Türkei: Konflikt mit PKK spitzt sich zu

In der Türkei warnt die pro-kurdische Oppositionspartei HDP jetzt offen vor einem Bürgerkrieg. Der Konflikt zwischen Armee und Regierung und der verbotenen kurdischen Terrororganisation PKK eskaliert immer weiter.

In der von Armee und Polizei abgeriegelten Stadt Cizre im vor allem von Kurden bewohnten Südosten der Türkei sind in den vergangenen Tagen mehr als 30 Menschen getötet worden, die meisten Kämpfer der PKK heißt es offiziell. Kurdische Organisationen sprechen hingegen von mehr als 50 Toten, darunter viele Zivilisten.

Mittagsjournal, 11.9.2015

Aus Istanbul,

Eine Stadt im Ausnahmezustand. 120.000 Menschen abgeriegelt von der Außenwelt. In Cizre tötet und verhaftet die türkische Armee Terroristen der PKK und habe in den vergangenen Tagen hunderte Kilogramm Sprengstoff unschädlich gemacht heißt es offiziell. Die pro-kurdische Oppositionspartei HDP zeichnet ein anderes Bild. Sie spricht auch von vielen getöteten Zivilisten. Von Bewohnern, die nicht ausreichend mit Lebensmitteln, Wasser und Medikamenten versorgt würden. Das türkische Militär hat einen regelrechten Belagerungsring um die Stadt gezogen. Beobachtern wird der Zugang nach Cizre verwehrt: „Wie sollen wir in Cizre Wahlen abhalten können oder in anderen Städten wie Batman, Erzurum oder Sirnak“ fragt der Chef der pro-kurdischen Oppositionspartei Selhattin Demirtasch. „Ohne Stabilität und Frieden, wie sollen die Menschen hier in Sicherheit wählen können?“

Für den 1. November hat Präsident Erdogan Neuwahlen ausgerufen, die er – wie viele glauben – ganz bewusst selbst vom Zaun gebrochen hat, in dem er die Koalitionsverhandlungen nach den regulären Parlamentswahlen im Juni sabotiert hat. Die legale, pro-kurdische Oppositionspartei HDP gerät immer mehr zwischen die Fronten.

Nationalisten verwüsten Parteilokale der Oppositionspartei, der Präsident rückt sie ins Eck der Terroristen, will unbedingt verhindern, dass sie neuerlich den Sprung ins Parlament schafft. Dann – und nur dann – könnte seine AKP eine klare absolute Mehrheit erreichen, die Verfassung ändern und damit Präsident Erdogan geben was er will – die uneingeschränkte Macht, per Gesetz abgesegnet. Dafür nimmt Erdogan die Konfrontation mit der PKK, ein Ende des zaghaften Friedensprozesses mit den Kurden und bürgerkriegsähnliche Zustände in Teilen des Südostens in Kauf sagen seine Gegner.

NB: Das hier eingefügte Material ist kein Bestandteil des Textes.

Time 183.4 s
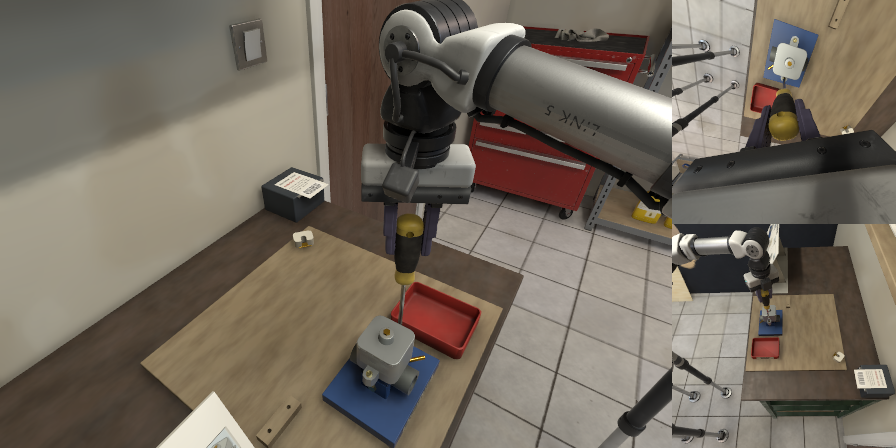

Auch der PKK-Führung scheint der politische Aufstieg der legalen, pro-kurdischen Opposition ein Dorn im Auge zu sein. Nach deren Wahlsieg fürchtete die PKK um ihre Existenzberechtigung und den politischen Alleinvertretungsanspruch der Kurden. Die Terrororganisation hat mit einer Welle an Gewalt darauf geantwortet und damit den Gegnern der oppositionellen HDP in die Hände gespielt.

Es ist der Zeit nationalistischer Emotionen und einer zunehmenden Radikalisierung auch der Anhänger des Präsidenten, die mit Steinen Fenster von Medienhäusern zertrümmern und versuchen Redaktionen ungeliebter, sprich regierungskritischer Zeitungen stürmen: „Die zerbrochenen Fensterscheiben am Eingang unseres Gebäudes sind ein Symbol. Sie zeigen in welchem Ausmaß die Pressefreit in unserem Land bereits zerstört ist“ sagt Sedat Ergin, der Chefredakteur der liberalen Tageszeitung Hürriyet. Die Sorge um die politische Zukunft der Türkei. Sie wächst mit jedem Tag.